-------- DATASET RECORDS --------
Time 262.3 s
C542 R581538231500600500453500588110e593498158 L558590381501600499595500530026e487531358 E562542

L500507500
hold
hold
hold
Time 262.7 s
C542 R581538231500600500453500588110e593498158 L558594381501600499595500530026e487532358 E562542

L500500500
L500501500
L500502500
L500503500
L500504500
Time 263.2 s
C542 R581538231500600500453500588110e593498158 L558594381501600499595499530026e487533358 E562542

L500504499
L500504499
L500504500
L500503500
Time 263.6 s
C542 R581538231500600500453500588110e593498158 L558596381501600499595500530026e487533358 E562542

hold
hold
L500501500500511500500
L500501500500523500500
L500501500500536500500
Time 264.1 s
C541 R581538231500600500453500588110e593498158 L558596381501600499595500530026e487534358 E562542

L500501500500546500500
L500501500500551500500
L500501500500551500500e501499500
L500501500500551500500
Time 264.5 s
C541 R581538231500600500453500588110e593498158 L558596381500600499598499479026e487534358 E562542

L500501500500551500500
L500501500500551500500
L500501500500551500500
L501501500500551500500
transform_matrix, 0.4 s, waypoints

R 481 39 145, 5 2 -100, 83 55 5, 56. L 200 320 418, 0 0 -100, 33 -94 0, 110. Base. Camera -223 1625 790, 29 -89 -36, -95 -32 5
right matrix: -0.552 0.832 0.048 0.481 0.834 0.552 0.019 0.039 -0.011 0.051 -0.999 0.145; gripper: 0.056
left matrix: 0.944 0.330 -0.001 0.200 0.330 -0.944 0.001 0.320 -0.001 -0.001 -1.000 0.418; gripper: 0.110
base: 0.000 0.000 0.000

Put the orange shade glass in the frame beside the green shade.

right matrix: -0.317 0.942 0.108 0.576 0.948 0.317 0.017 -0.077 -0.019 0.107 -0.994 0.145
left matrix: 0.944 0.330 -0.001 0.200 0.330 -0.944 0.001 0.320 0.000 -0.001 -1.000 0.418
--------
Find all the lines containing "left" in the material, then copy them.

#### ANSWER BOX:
left matrix: 0.944 0.330 -0.001 0.200 0.330 -0.944 0.001 0.320 -0.001 -0.001 -1.000 0.418; gripper: 0.110
left matrix: 0.944 0.330 -0.001 0.200 0.330 -0.944 0.001 0.320 0.000 -0.001 -1.000 0.418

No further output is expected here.